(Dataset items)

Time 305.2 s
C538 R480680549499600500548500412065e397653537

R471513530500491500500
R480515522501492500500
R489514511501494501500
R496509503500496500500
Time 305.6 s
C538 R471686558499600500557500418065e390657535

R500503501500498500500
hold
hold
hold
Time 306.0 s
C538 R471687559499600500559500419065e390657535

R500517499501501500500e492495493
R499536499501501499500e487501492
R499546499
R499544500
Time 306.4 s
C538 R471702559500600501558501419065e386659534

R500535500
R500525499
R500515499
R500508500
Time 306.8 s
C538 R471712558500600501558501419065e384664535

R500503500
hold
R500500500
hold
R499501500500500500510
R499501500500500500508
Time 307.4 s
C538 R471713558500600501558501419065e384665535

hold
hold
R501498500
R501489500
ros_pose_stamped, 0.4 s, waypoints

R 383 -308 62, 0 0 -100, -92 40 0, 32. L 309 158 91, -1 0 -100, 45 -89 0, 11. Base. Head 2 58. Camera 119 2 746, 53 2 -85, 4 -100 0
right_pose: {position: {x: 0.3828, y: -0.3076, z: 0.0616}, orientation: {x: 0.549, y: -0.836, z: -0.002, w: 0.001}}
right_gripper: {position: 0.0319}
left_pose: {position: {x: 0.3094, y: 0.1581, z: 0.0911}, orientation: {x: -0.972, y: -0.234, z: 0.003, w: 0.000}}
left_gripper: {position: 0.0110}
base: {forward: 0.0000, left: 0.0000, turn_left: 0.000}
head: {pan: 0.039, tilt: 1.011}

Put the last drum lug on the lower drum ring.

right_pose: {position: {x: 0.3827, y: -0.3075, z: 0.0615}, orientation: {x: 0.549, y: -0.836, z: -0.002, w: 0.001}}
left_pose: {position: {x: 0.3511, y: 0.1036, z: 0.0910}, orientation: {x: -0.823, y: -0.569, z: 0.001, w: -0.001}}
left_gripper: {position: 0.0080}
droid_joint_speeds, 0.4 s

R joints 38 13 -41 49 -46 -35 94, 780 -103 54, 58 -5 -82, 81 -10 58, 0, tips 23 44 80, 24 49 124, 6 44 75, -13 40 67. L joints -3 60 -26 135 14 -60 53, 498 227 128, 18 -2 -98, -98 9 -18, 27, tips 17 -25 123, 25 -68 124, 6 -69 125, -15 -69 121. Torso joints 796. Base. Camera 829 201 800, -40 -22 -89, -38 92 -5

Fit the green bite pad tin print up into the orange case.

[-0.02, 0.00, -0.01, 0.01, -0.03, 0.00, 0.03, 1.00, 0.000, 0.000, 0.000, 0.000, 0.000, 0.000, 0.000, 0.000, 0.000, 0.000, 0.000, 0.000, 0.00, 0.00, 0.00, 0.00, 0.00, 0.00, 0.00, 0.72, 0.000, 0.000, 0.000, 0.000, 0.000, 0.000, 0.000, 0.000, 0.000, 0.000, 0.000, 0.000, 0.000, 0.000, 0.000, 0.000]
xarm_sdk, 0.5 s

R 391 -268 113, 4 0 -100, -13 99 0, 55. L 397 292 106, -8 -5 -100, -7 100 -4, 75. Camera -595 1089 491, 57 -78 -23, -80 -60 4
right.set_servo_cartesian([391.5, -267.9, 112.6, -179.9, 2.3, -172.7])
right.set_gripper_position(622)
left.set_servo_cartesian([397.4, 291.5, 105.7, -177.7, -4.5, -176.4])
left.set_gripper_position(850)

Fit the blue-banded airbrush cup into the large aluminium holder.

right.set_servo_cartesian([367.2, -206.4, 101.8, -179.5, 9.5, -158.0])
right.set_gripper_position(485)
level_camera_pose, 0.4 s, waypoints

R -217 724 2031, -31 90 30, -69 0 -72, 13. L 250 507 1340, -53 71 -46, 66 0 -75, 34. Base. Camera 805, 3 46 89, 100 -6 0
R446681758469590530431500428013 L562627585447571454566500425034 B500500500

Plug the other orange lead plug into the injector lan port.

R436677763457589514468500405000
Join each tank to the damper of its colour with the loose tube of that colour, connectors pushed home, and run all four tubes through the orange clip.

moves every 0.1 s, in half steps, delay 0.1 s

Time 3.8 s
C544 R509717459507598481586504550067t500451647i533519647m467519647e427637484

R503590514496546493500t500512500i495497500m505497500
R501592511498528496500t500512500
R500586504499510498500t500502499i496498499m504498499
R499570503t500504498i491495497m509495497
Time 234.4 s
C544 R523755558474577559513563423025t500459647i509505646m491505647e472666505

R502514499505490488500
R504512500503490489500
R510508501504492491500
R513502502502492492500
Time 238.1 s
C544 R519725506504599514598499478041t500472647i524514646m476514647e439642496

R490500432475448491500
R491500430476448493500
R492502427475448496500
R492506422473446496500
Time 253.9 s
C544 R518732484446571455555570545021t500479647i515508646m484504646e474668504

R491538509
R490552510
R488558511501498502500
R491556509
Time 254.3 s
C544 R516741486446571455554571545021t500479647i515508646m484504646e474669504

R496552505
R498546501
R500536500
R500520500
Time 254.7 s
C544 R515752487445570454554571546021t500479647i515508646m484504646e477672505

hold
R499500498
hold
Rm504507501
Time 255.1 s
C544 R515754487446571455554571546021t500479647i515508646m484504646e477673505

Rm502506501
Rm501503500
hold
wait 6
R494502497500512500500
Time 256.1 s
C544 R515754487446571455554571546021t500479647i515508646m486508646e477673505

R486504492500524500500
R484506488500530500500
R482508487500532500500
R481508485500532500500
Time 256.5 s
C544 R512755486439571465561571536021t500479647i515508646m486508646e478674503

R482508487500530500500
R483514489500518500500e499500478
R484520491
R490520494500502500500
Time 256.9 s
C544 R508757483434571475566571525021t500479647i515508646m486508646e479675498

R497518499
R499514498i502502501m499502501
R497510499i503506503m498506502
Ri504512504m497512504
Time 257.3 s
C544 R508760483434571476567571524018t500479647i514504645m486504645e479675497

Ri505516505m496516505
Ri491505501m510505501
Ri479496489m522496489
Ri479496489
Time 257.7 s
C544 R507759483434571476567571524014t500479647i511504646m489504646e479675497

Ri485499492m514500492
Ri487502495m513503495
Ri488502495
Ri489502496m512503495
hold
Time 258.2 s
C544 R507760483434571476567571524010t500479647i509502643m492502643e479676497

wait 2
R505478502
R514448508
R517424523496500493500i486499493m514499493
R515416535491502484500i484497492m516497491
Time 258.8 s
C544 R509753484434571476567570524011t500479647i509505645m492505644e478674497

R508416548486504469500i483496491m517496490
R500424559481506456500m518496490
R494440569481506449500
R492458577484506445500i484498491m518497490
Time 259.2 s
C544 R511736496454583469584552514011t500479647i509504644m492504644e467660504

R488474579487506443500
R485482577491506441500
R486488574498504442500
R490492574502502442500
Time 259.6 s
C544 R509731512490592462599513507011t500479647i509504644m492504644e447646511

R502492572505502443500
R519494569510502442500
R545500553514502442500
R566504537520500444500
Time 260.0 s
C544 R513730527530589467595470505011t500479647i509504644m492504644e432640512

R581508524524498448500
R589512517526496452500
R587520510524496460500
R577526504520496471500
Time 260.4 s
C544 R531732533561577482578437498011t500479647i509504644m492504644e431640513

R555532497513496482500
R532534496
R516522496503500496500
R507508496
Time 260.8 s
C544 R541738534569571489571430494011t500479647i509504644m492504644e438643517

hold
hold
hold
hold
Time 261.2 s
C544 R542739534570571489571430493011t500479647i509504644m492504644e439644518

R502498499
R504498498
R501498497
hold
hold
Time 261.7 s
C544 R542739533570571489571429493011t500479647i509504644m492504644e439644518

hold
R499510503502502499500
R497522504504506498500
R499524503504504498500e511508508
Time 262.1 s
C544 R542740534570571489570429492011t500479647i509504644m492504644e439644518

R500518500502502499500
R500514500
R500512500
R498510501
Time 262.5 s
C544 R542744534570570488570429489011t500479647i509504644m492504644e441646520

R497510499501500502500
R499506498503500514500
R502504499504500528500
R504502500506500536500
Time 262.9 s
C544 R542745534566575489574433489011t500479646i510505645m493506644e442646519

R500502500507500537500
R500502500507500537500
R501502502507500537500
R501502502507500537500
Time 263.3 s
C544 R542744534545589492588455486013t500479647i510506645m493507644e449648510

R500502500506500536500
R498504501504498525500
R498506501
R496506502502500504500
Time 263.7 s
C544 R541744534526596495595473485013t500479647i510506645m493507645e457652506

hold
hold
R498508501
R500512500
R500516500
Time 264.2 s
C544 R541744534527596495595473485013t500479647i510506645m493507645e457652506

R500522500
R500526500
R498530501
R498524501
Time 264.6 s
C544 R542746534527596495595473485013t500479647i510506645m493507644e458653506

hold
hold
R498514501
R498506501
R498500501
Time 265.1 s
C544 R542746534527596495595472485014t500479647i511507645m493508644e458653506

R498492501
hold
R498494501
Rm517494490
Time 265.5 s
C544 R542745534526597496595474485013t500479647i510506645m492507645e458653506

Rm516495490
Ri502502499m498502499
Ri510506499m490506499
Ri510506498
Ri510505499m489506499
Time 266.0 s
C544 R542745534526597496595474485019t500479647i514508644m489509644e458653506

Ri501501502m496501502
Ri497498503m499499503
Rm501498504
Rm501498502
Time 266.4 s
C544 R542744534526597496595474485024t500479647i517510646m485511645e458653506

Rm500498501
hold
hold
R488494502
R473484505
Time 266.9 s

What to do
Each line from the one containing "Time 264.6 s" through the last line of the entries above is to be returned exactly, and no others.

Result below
Time 264.6 s
C544 R542746534527596495595473485013t500479647i510506645m493507644e458653506

hold
hold
R498514501
R498506501
R498500501
Time 265.1 s
C544 R542746534527596495595472485014t500479647i511507645m493508644e458653506

R498492501
hold
R498494501
Rm517494490
Time 265.5 s
C544 R542745534526597496595474485013t500479647i510506645m492507645e458653506

Rm516495490
Ri502502499m498502499
Ri510506499m490506499
Ri510506498
Ri510505499m489506499
Time 266.0 s
C544 R542745534526597496595474485019t500479647i514508644m489509644e458653506

Ri501501502m496501502
Ri497498503m499499503
Rm501498504
Rm501498502
Time 266.4 s
C544 R542744534526597496595474485024t500479647i517510646m485511645e458653506

Rm500498501
hold
hold
R488494502
R473484505
Time 266.9 s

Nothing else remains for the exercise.